“母亲,不要抛下我!”
一个小女孩拉着一个妇人的衣角,妇人一脸心疼的抚摸她的脸。

“源源,你要记得母亲和父亲永远是爱你的,一定要活下去!”
艹?
母亲,有什么事我们一起面对不可以吗?


对不起,源源,活下去。
妇人狠心将小女孩推进地窖,拽下腰间的穗子,系在窖门的锁口上,一个淡淡的纹路出现又很快隐去。
小女孩不敢喊叫,听见外面痛苦的喊声,她无助地捂住耳朵,缩在角落。
不知过了多长时间,小女孩看见了一丝光亮,她向阴影处退去,来人黑色头发,身披龟甲纹羽织,手中握刀,小女孩看见这副装扮,知道这是鬼杀队员,母亲曾和她说过。
你是来救我的吗?


望月?
是的。


我是鬼杀队的,奉主公之名前来救援。

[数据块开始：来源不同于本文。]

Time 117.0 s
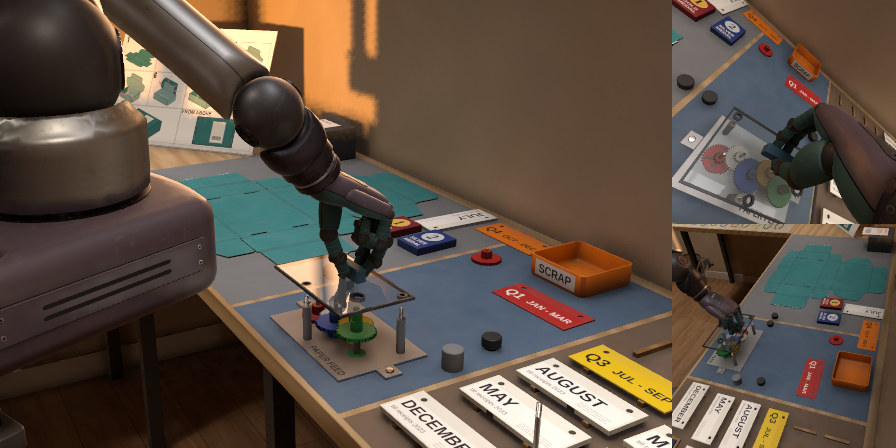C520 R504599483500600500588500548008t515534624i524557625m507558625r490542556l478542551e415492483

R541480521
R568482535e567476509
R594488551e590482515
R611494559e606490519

你走吗?
走。

富冈义勇牵起小女孩的手,走出地窖,小女孩看到了穗子,她拿在手里,眼泪止不住的往下掉。

不哭,丑。
不愧是你啊
……

其实他意思是哄她不哭,但掐头去尾,就成这样子了。
小女孩没再哭了,跟着富冈走出屋子。
地上血流成河,往日和蔼可亲的亲人了无声息,许多隐队员正在埋葬望月族人。小女孩慌张的四处张望,终于在一处看见了父亲母亲的和服,她撒开富冈的手,跑向那处。
父亲,母亲!

怎么会这样,为什么?!


是无惨。
无惨?


鬼。
话说,富冈你这样告诉一个十几岁的小孩子不好吧,会被讨厌的……富冈:我没有被讨厌!1
鬼吗?我知道鬼杀队是杀鬼的组织,请带我回鬼杀队吧,我想为家人报仇!


很危险。
危险我也要去,请您带我去吧!

过了一会儿,富冈似是妥协了,摸了摸小女孩的头。

……好。
小女孩拒绝了隐队员和富冈义勇的帮忙,自己埋葬了父亲母亲。
/磕了头/父亲母亲,我一定会为家族报仇的!

富冈义勇带走了小女孩,并向自己的师傅推荐,让小女孩去了鳞泷左近次那里学习。